Croire en Rousseau, l’homme né libre
Les hiérarchies sont en panne et la question qui se pose désormais à leur sujet est : À quoi peuvent-elles bien servir, l’aspect décoratif étant incertain, si elles n’assurent pas l’emploi, la justice, la santé, le bien être ? Que ce soit dans les banlieues ou place de la République la réponse est simple: elles ne servent à rien. Et psalmodier, « à part l’état de droit que je représente et que nous aimons donc tous, c’est la chienlit », ne change rien. Cette question n’est d’ailleurs pour nombre de jeunes, les premiers concernés, même plus un sujet. Proposer un salaire de survie minimum pour tous alors que le nombre d’assujettis à l’ISF progresse de 6% entre 2013 et 2014[3] et qu’un foyer sur deux seulement s’acquitte de l’impôt, me parait par conséquent dangereusement inadapté.

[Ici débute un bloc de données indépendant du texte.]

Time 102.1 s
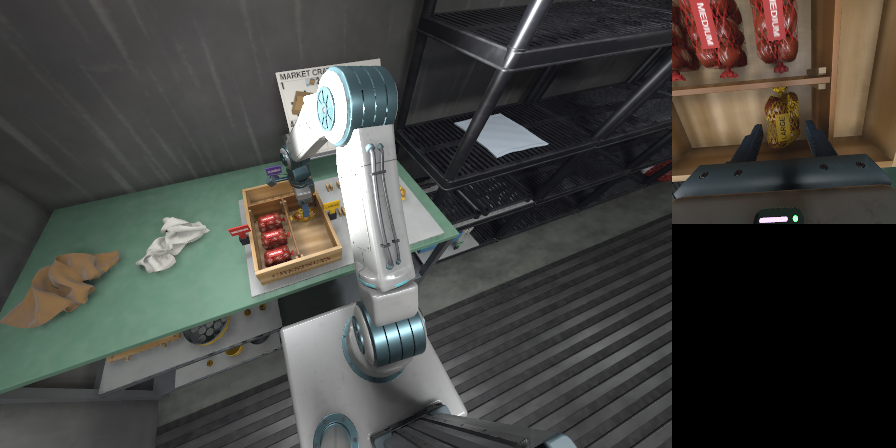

La question qui demeure est de savoir si dans un avenir désormais proche les individus, enfin émancipés des petits chefs, vont se faire la guerre chacun contre tous ou au contraire estimer que c’est beaucoup trop fatiguant. Je pencherai plutôt, par optimisme, pour la seconde version qui fera que même se connecter à internet paraitra, un jour, inutile… Je crois en Rousseau, l’homme né libre[4]… La révolution entreprise en 1789, avortée dès 1793, s’abimant lamentablement à Waterloo, s’accomplira peut-être ainsi finalement dans quelques années, pas seulement place de la République, simple tressaillement d’aujourd’hui.
Thierry PATRICE
[1] https://en.wikipedia.org/wiki/List_of_countries_and_dependencies_by_number_of_police_officers#cite_note-33
[2] https://www.institut-kervegan.com/les-outils/journal-tribune-libre/le-billet-de/les-billets-de-raoul-wolfaux/ceci-nest-pas-une-crise/
[3] http://www.challenges.fr/patrimoine/20150513.CHA5781/fiscalite-moins-de-contribuables-mais-toujours-plus-d-impots.html
[4] Jean Jacques Rousseau, Le contrat Social, 1762.